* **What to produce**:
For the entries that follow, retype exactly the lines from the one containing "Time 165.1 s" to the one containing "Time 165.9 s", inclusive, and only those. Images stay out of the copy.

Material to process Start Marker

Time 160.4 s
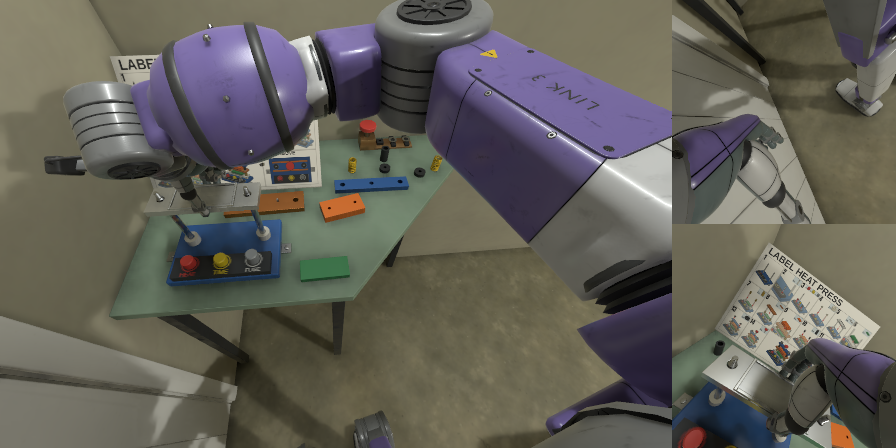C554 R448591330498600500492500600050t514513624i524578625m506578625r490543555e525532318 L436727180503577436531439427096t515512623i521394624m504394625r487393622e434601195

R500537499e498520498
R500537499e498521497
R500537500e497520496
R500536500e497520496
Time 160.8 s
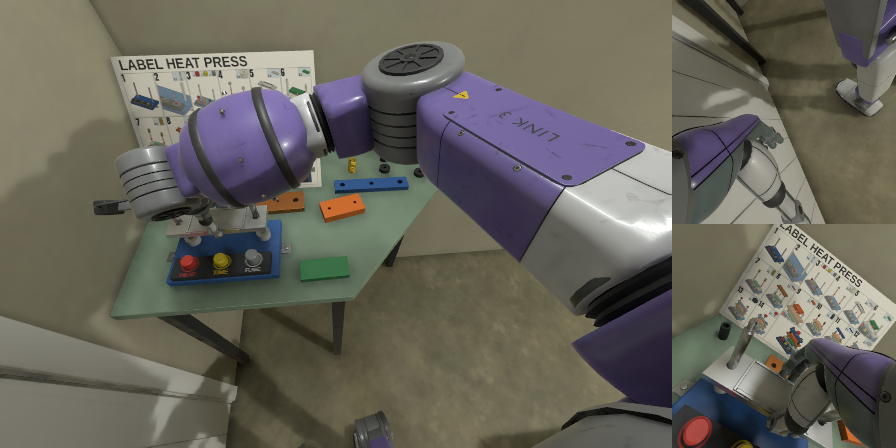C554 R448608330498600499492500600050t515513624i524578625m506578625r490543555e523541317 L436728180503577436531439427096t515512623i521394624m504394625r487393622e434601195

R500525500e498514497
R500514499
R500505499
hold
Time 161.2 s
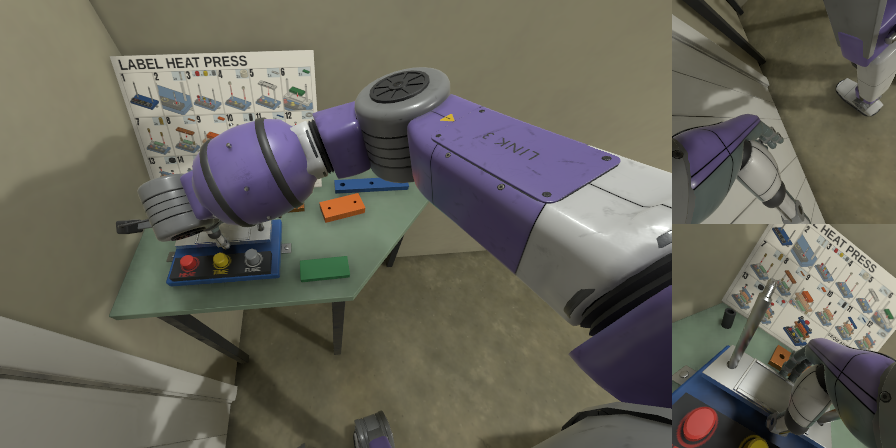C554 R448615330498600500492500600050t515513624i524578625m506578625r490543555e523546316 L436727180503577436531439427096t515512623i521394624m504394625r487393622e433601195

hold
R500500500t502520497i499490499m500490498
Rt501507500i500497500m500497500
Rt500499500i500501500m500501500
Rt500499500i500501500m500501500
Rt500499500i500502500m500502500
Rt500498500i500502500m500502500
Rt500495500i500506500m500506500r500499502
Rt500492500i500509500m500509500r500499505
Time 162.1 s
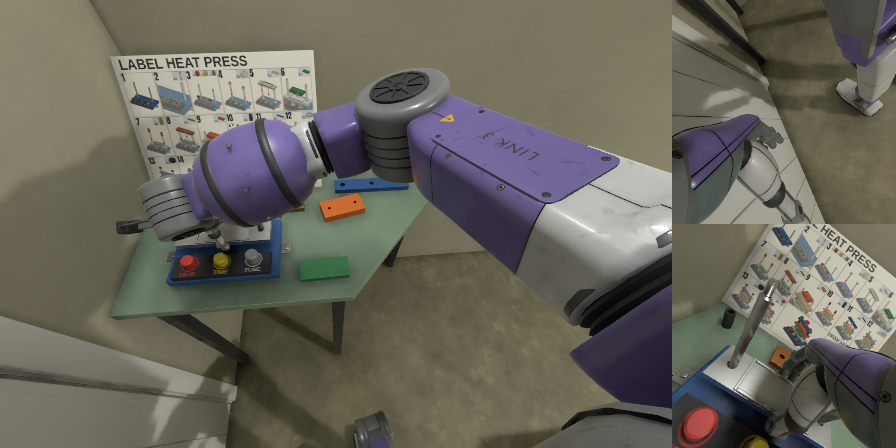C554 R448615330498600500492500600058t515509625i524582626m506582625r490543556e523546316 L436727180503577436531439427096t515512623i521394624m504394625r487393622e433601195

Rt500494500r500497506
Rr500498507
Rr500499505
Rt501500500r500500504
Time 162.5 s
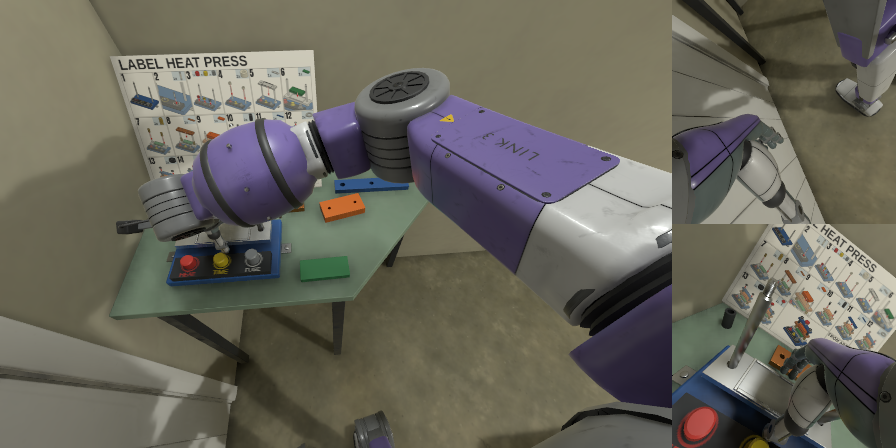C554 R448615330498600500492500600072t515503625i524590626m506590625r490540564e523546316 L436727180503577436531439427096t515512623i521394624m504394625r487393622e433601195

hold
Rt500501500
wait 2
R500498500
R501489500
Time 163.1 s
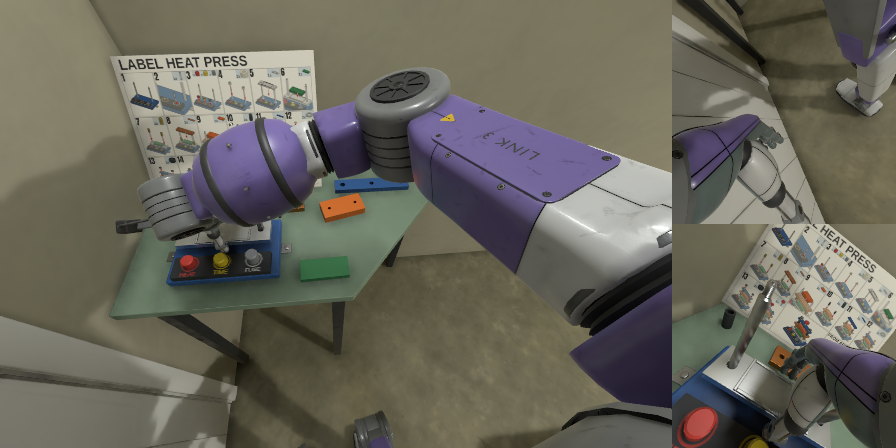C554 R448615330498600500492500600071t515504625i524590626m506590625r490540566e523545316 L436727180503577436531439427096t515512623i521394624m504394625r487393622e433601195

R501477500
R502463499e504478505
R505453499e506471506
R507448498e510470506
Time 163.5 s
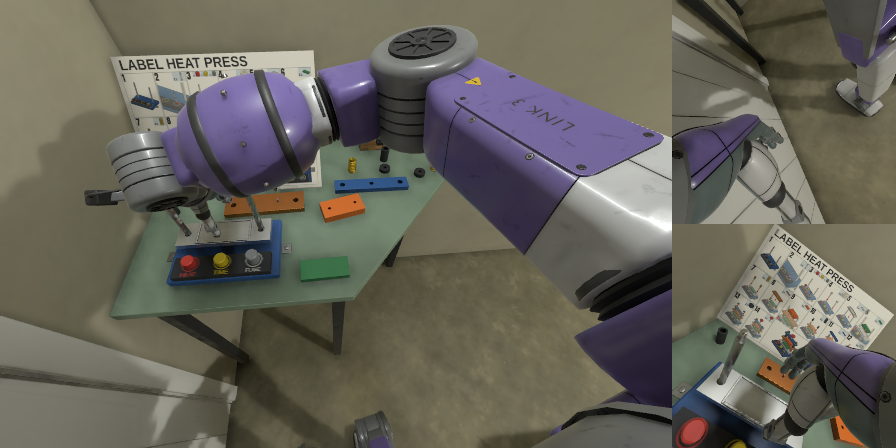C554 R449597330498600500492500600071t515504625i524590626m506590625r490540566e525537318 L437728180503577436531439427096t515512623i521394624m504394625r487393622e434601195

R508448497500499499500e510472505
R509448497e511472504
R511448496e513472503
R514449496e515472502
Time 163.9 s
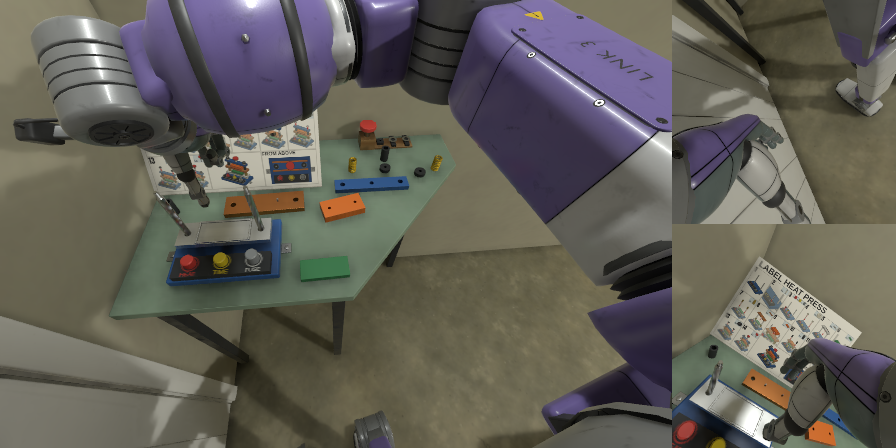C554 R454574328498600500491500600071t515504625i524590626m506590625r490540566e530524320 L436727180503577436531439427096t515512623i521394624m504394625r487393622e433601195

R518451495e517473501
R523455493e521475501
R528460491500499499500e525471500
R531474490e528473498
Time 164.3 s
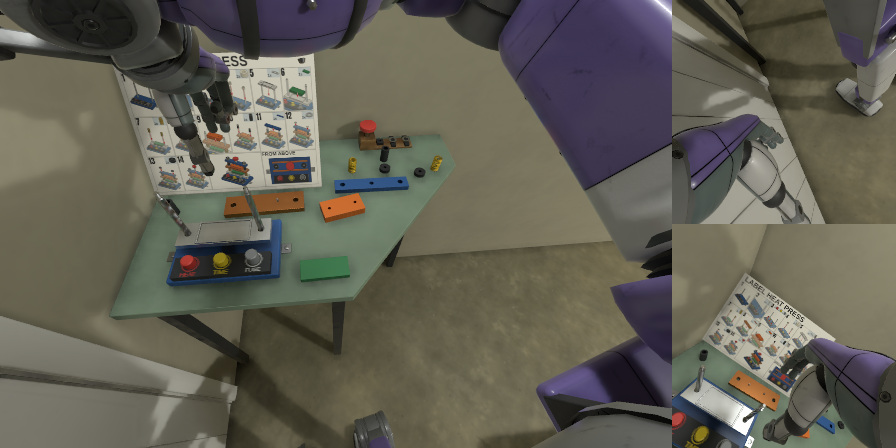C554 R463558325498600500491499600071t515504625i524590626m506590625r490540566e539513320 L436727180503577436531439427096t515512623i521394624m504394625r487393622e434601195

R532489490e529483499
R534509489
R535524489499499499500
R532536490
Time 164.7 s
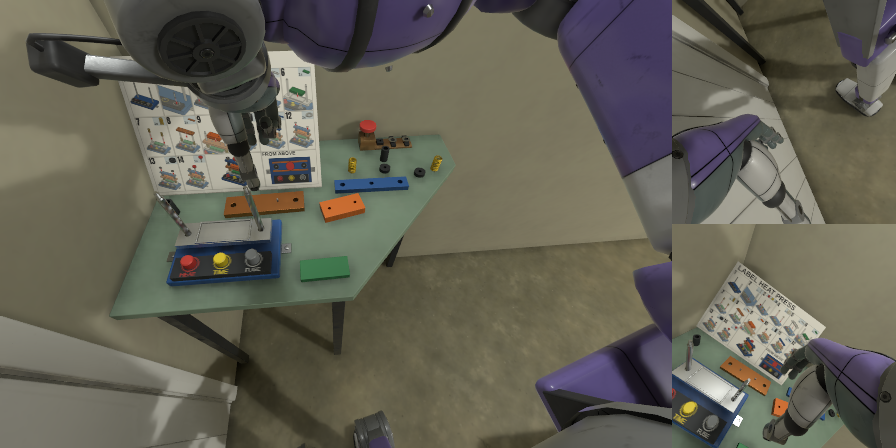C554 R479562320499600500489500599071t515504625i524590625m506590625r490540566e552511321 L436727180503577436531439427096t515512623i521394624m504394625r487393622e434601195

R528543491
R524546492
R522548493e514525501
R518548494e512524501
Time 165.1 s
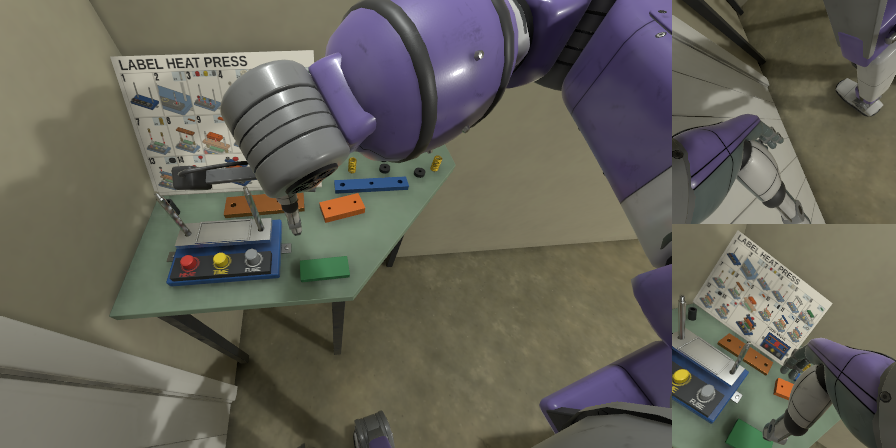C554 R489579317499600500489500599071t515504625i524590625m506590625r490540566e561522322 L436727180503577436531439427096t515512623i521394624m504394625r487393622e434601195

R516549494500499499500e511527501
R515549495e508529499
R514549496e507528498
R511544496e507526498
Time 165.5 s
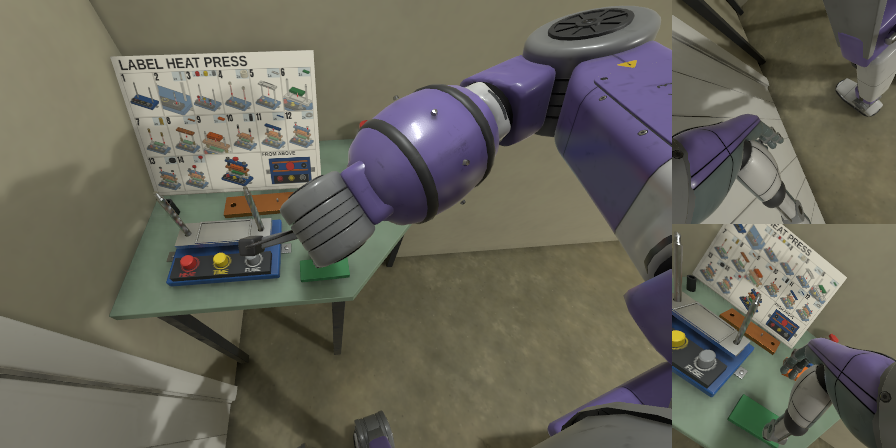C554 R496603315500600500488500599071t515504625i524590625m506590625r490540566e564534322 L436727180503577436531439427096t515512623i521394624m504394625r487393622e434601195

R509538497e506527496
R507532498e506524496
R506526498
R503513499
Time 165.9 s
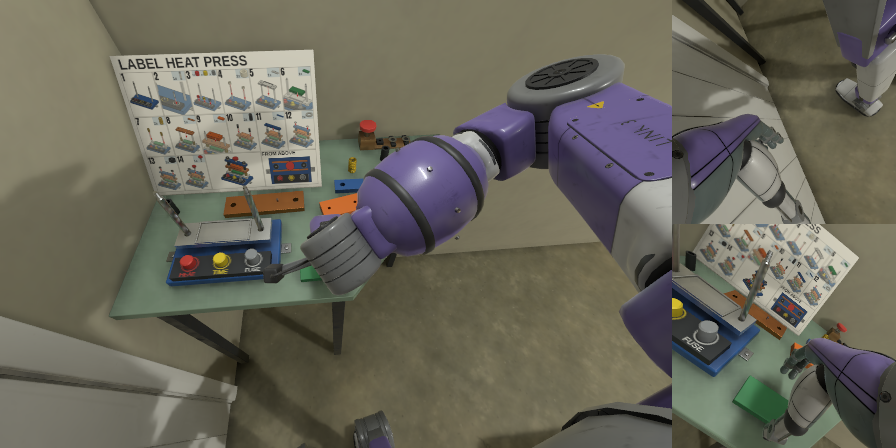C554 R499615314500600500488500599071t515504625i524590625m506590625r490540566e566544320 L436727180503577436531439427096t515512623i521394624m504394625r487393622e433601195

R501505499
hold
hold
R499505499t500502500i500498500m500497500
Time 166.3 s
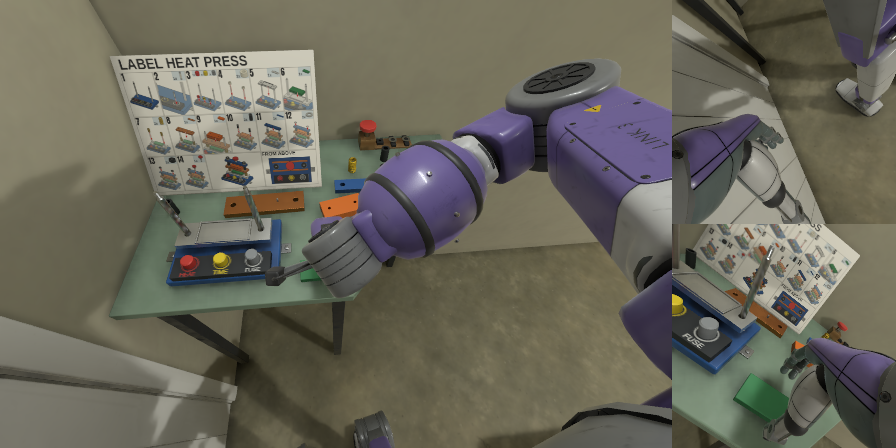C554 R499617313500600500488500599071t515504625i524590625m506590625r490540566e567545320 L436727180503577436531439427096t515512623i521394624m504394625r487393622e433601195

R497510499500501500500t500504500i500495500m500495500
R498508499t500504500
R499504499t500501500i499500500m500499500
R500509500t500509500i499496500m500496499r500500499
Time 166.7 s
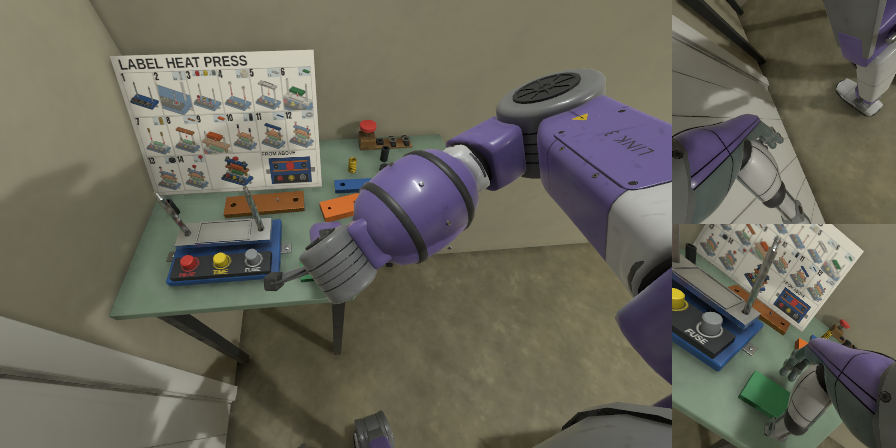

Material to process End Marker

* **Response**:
Time 165.1 s
C554 R489579317499600500489500599071t515504625i524590625m506590625r490540566e561522322 L436727180503577436531439427096t515512623i521394624m504394625r487393622e434601195

R516549494500499499500e511527501
R515549495e508529499
R514549496e507528498
R511544496e507526498
Time 165.5 s
C554 R496603315500600500488500599071t515504625i524590625m506590625r490540566e564534322 L436727180503577436531439427096t515512623i521394624m504394625r487393622e434601195

R509538497e506527496
R507532498e506524496
R506526498
R503513499
Time 165.9 s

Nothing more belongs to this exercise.